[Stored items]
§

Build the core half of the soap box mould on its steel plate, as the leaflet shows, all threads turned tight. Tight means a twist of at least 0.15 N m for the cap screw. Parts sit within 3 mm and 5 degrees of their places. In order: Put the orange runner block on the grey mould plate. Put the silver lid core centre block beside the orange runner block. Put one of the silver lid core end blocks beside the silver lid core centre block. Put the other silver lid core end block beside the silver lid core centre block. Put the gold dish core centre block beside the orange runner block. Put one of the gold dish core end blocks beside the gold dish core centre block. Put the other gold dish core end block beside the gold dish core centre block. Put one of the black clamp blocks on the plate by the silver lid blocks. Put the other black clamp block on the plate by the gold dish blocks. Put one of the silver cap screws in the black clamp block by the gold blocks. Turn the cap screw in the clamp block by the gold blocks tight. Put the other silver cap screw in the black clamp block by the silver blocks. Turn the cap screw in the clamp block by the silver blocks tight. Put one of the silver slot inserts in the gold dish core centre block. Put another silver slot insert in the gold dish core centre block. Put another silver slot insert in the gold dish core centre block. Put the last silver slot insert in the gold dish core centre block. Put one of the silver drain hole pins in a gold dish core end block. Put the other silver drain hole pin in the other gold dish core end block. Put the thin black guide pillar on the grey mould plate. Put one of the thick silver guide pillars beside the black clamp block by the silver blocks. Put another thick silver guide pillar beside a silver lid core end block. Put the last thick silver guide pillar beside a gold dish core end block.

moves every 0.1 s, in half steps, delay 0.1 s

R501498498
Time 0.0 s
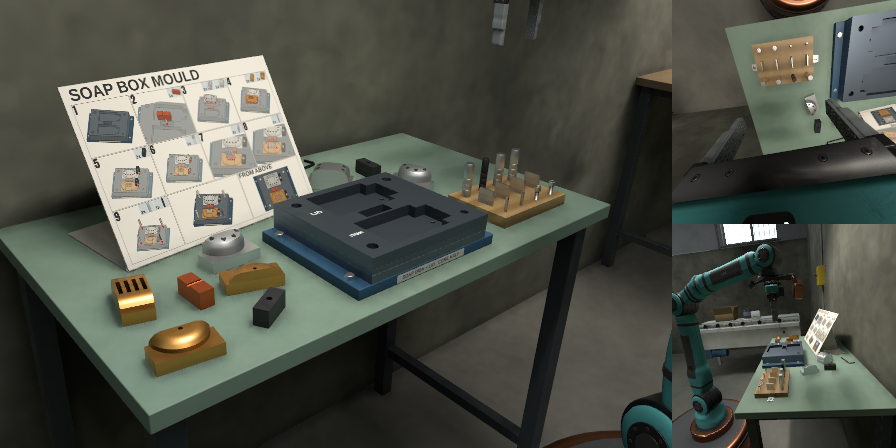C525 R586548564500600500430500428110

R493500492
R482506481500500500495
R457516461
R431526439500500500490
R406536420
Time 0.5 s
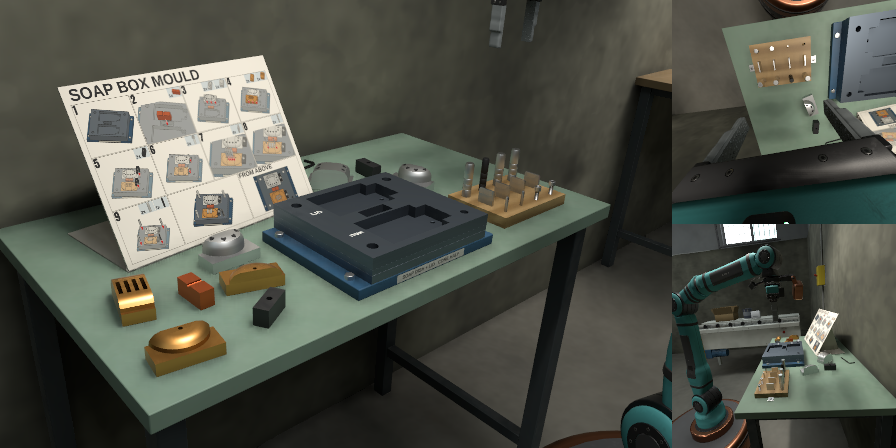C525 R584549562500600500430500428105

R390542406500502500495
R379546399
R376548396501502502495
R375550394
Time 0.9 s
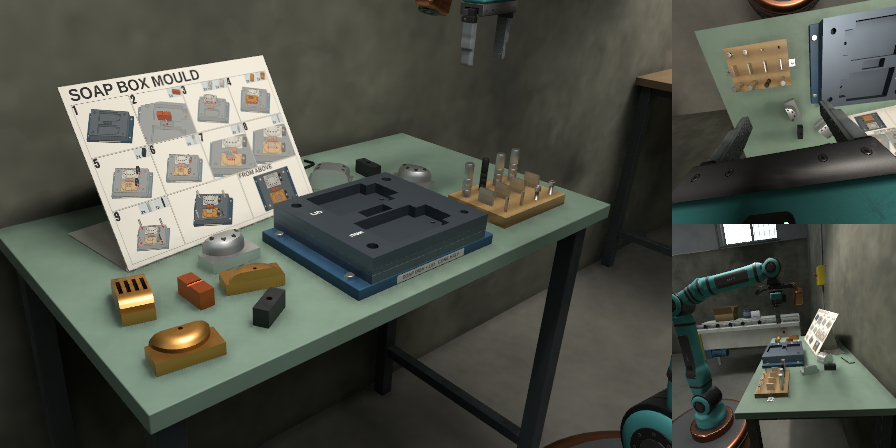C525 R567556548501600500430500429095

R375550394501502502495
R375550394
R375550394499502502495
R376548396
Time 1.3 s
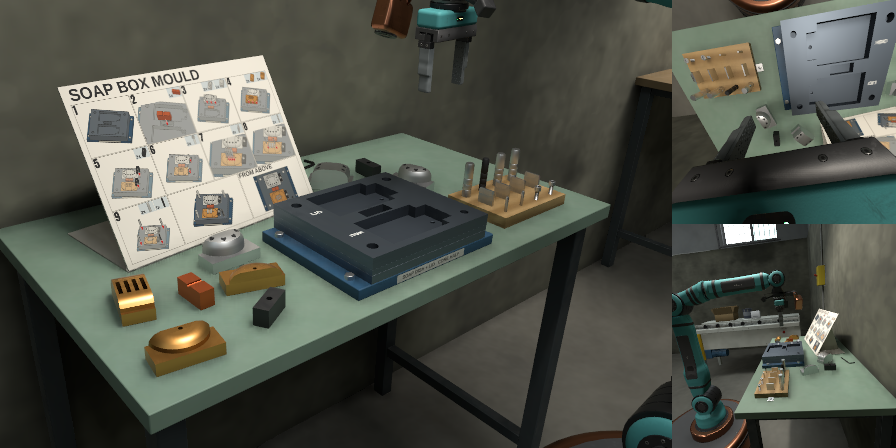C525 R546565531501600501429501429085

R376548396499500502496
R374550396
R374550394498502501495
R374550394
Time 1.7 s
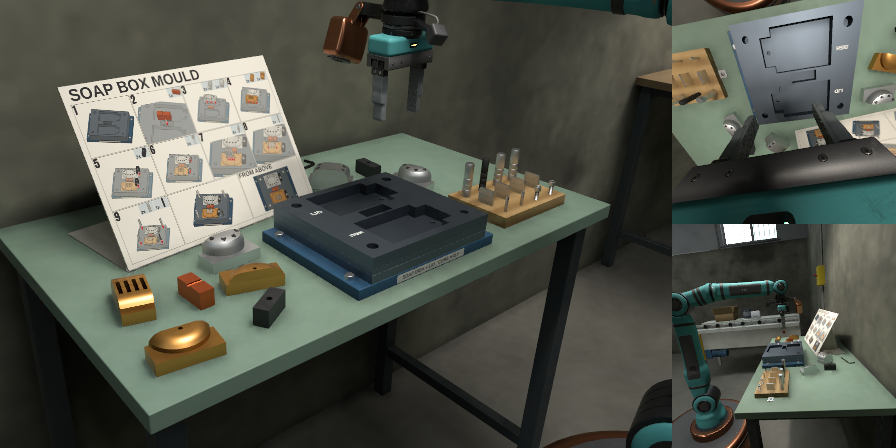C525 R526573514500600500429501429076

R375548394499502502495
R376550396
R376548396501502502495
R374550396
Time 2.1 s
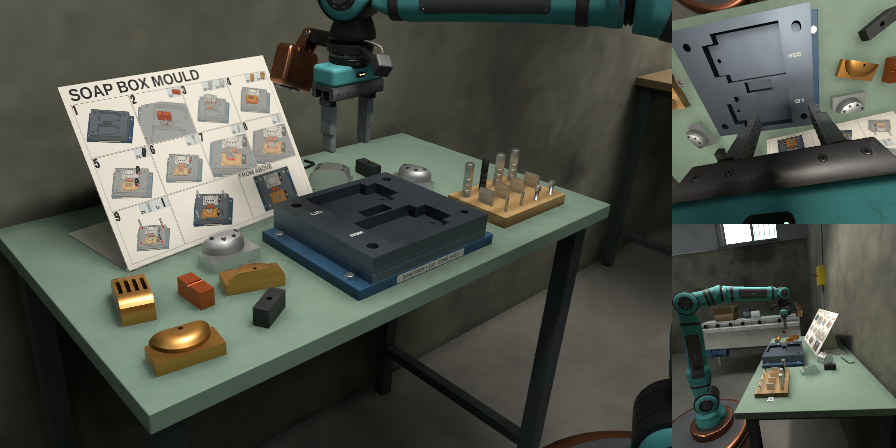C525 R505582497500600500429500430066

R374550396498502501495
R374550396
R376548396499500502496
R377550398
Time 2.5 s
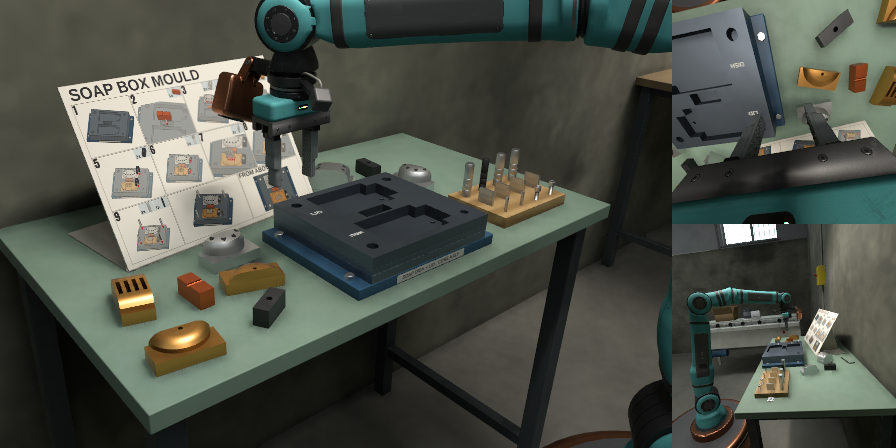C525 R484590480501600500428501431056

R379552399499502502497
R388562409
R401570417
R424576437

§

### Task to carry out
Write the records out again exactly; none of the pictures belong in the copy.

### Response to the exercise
Build the core half of the soap box mould on its steel plate, as the leaflet shows, all threads turned tight. Tight means a twist of at least 0.15 N m for the cap screw. Parts sit within 3 mm and 5 degrees of their places. In order: Put the orange runner block on the grey mould plate. Put the silver lid core centre block beside the orange runner block. Put one of the silver lid core end blocks beside the silver lid core centre block. Put the other silver lid core end block beside the silver lid core centre block. Put the gold dish core centre block beside the orange runner block. Put one of the gold dish core end blocks beside the gold dish core centre block. Put the other gold dish core end block beside the gold dish core centre block. Put one of the black clamp blocks on the plate by the silver lid blocks. Put the other black clamp block on the plate by the gold dish blocks. Put one of the silver cap screws in the black clamp block by the gold blocks. Turn the cap screw in the clamp block by the gold blocks tight. Put the other silver cap screw in the black clamp block by the silver blocks. Turn the cap screw in the clamp block by the silver blocks tight. Put one of the silver slot inserts in the gold dish core centre block. Put another silver slot insert in the gold dish core centre block. Put another silver slot insert in the gold dish core centre block. Put the last silver slot insert in the gold dish core centre block. Put one of the silver drain hole pins in a gold dish core end block. Put the other silver drain hole pin in the other gold dish core end block. Put the thin black guide pillar on the grey mould plate. Put one of the thick silver guide pillars beside the black clamp block by the silver blocks. Put another thick silver guide pillar beside a silver lid core end block. Put the last thick silver guide pillar beside a gold dish core end block.

moves every 0.1 s, in half steps, delay 0.1 s

R501498498
Time 0.0 s
C525 R586548564500600500430500428110

R493500492
R482506481500500500495
R457516461
R431526439500500500490
R406536420
Time 0.5 s
C525 R584549562500600500430500428105

R390542406500502500495
R379546399
R376548396501502502495
R375550394
Time 0.9 s
C525 R567556548501600500430500429095

R375550394501502502495
R375550394
R375550394499502502495
R376548396
Time 1.3 s
C525 R546565531501600501429501429085

R376548396499500502496
R374550396
R374550394498502501495
R374550394
Time 1.7 s
C525 R526573514500600500429501429076

R375548394499502502495
R376550396
R376548396501502502495
R374550396
Time 2.1 s
C525 R505582497500600500429500430066

R374550396498502501495
R374550396
R376548396499500502496
R377550398
Time 2.5 s
C525 R484590480501600500428501431056

R379552399499502502497
R388562409
R401570417
R424576437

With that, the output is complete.